As comunidades do mundo sempre viveram voltadas para si próprias; sua cultura, sua economia, sua religião... Na Mesopotâmia as primeiras aglomerações humanas, chamadas cidades-estados, eram assim denominadas por serem independentes umas das outras. As guerras constantes por conquistar os povos vizinhos, faziam deles inimigos mortais. A guerra na Grécia antiga era tão normal que se faziam os jogos olímpicos em homenagem a Zeus, pai dos deuses e morador do monte Olimpo a fim de desfrutarem de alguns dias de paz.
“Os gregos antigos aceitavam a guerra como um fato natural, assim como o nascimento ou a morte, acerca do qual nada poderia ser feito.

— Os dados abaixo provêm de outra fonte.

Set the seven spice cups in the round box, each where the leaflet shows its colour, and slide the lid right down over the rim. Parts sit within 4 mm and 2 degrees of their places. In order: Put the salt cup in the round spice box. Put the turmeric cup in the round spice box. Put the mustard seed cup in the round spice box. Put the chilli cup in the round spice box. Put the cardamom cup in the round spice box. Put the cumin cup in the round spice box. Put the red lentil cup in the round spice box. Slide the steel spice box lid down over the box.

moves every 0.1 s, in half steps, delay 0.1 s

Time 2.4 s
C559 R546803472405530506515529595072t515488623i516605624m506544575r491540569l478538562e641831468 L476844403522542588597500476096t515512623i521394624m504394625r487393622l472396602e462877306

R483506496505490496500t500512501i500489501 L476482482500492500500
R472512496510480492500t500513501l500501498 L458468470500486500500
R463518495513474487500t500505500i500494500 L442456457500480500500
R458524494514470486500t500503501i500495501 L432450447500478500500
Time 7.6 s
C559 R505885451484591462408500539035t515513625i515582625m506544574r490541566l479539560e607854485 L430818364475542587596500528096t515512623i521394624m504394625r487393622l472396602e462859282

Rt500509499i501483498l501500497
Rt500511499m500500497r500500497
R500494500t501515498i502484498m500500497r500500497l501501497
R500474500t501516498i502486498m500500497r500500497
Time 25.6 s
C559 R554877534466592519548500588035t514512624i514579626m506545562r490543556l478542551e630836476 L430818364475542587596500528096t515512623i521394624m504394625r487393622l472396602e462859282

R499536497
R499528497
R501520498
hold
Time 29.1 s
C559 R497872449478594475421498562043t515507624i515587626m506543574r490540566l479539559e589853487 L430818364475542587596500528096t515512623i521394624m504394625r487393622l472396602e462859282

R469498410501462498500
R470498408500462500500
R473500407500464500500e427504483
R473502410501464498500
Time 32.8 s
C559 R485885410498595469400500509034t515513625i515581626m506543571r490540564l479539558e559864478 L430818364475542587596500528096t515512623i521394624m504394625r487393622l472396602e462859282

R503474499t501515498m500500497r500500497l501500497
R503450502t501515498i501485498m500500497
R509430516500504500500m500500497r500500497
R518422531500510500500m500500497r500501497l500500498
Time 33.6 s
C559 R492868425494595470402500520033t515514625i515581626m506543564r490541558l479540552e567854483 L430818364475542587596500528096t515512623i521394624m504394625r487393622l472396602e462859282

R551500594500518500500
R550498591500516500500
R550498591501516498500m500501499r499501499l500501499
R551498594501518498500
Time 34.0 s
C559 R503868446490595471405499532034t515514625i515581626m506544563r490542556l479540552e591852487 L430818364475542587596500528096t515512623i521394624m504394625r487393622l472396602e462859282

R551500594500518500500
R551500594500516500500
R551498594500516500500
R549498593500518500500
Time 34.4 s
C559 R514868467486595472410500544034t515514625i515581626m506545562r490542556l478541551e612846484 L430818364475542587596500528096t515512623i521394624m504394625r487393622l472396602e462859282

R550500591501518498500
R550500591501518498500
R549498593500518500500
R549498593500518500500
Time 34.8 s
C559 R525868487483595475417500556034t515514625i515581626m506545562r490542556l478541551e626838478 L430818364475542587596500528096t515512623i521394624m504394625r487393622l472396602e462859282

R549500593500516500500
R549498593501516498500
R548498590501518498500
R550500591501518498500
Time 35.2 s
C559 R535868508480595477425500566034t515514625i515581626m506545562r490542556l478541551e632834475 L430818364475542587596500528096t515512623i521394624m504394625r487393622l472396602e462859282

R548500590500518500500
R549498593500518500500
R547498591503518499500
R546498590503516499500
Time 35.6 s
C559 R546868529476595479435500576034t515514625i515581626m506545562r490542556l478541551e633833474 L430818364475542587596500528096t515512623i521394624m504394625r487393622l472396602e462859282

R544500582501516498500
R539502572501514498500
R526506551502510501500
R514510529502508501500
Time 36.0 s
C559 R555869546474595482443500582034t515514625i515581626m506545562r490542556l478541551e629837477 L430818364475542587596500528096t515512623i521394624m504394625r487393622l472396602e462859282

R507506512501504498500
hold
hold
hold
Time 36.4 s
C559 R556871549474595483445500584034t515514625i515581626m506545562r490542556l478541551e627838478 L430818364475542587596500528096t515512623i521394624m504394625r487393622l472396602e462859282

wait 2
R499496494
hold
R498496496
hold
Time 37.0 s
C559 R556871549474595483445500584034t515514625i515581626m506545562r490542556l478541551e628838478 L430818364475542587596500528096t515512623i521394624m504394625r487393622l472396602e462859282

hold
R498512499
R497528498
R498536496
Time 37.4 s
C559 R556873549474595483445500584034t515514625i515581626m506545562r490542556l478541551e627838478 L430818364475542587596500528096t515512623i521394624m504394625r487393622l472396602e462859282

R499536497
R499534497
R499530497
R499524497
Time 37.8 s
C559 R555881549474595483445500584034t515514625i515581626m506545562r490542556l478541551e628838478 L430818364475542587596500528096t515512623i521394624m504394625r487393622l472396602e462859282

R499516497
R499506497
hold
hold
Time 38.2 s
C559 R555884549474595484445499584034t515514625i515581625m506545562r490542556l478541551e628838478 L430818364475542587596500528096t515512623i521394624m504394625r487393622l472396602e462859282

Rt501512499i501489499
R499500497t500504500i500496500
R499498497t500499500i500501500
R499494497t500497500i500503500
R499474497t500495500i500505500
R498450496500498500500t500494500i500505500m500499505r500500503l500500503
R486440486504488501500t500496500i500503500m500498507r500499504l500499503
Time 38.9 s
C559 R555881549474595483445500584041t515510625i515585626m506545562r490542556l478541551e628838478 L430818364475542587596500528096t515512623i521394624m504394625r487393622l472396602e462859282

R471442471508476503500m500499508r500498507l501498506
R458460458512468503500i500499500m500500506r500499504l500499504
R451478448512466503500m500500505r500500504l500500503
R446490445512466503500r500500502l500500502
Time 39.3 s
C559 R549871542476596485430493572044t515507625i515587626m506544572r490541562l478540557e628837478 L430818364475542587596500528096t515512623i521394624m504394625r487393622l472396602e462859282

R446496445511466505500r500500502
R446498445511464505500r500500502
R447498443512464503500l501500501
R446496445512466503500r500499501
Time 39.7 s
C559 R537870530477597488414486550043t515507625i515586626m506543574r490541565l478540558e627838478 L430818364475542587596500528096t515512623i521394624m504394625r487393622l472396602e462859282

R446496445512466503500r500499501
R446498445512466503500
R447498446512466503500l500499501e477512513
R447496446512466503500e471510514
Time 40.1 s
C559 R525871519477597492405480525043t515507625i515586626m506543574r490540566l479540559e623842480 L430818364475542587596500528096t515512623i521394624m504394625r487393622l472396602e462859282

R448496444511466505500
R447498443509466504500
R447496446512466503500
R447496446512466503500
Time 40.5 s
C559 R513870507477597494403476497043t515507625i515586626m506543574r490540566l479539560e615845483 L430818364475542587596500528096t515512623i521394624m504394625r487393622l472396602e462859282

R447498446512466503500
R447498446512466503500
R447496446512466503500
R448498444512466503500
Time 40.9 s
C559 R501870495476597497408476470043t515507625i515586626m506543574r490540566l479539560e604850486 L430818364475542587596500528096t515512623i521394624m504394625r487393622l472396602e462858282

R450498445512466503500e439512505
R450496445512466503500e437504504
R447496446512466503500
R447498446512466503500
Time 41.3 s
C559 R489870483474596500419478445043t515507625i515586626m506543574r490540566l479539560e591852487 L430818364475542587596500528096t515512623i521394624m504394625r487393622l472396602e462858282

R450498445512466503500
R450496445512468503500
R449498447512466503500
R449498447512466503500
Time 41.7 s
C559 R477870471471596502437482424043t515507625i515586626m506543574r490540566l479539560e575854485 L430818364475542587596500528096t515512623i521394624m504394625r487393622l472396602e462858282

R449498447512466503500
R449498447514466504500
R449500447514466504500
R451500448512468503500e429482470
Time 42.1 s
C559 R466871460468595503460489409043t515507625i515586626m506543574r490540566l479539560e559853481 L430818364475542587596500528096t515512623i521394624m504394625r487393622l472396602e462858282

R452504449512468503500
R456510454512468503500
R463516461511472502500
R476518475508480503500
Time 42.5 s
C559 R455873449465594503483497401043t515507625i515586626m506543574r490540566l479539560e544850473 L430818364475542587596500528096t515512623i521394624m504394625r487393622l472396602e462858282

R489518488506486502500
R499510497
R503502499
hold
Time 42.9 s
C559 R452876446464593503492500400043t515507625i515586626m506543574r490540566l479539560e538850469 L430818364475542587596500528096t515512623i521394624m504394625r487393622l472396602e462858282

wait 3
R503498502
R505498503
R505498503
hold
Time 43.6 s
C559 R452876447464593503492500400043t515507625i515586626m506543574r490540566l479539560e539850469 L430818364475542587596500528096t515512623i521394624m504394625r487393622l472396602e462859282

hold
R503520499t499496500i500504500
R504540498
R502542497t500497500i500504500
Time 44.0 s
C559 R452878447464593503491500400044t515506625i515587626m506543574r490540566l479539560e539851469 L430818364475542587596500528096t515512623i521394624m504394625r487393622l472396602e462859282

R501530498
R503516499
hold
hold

Essa evidência deve ser relacionada a um mundo fundado sobre o uso da violência.” (Marcos A. P. de Souza)
Na época em que Jesus viveu, Israel era dominado pelos romanos que lhe cobravam altos impostos e lhe impunham severas leis. Na Idade Média, os Papas impunham a “Trégua de Deus” nas festas religiosas para amenizar um pouco as constantes guerras. 1ª e 2ª Guerra Mundial, conseqüências desastrosas do espírito de cobiça e dominação dos europeus.
Muito perto de nós, tempos da guerra-fria, o comunismo dominava ideologicamente, países do leste europeu, da Ásia e Cuba, na América. O mundo então viveu a expectativa de uma possível 3ª guerra mundial, pois comunismo e capitalismo se confrontavam em uma guerra ideológica que parecia não ter fim.
Hoje de certa forma, tudo isto terminou... vivemos a globalização! Um mundo cujos pensamentos e anseios são de boa convivência entre as pessoas e entre a maioria dos países, que já fazem encontros de representantes até dentro de uma estação espacial em órbita da terra. Um mundo em que o comércio de mercadorias e de idéias transcedem as fronteiras dos próprios países e o conhecimento é obtido através de meios de comunicação inacreditáveis no passado como a Internet.
De acordo com o Papa Bento XVI existem três desafios para os povos deste mundo globalizado:
1º - Desenvolvimento sustentável
2º - Conceito da Pessoa Humana e nossos relacionamentos recíprocos.
3º - Valores espirituais
“Para enfrentar tais desafios, somente o amor ao próximo pode inspirar em nós a justiça ao serviço da vida e a promoção da dignidade humana. Exclusivamente o amor no seio da família, alicerçado num homem e numa mulher criados à imagem de Deus, pode garantir a solidariedade intergeracional, que há de transmitir o amor e a justiça às gerações vindouras. Só a caridade pode encorajar-nos a inserir a pessoa humana no fulcro da vida na sociedade e no cerne de um mundo globalizado, governado pela justiça.”(Bento XVI – 28/04/2007)
Se esquentamos o globo, no passado, é hora de esfriá-lo, se derrubamos as árvores é hora de plantarmos outras e cuidarmos das que restaram. Podemos continuar desenvolvendo o mundo, mas com a sustentação adequada para que as gerações vindouras não pereçam.
Também com relação à pessoa humana, não podemos esquecer que somos seres criados à imagem e semelhança de Deus, o nosso corpo guarda uma alma que merece ser respeitada. Toda forma de vida humana deve ser preservada, desde a sua concepção até a morte. Quanto mais carente, mais enfermo, mais idoso, maior deve ser a nossa atenção, o nosso carinho, o nosso respeito.
Os valores espirituais não devem fugir de nossa mente um só momento. Muito pelo contrário, a cada dia, dar tudo que for possível para difundir o Evangelho de Jesus Cristo na mente das pessoas, para que todos possamos deixar de lado a lei antiga: “Olho por olho, dente por dente” e viver o Seu mandamento novo: “Amai-vos uns aos outros como Eu vos amei.”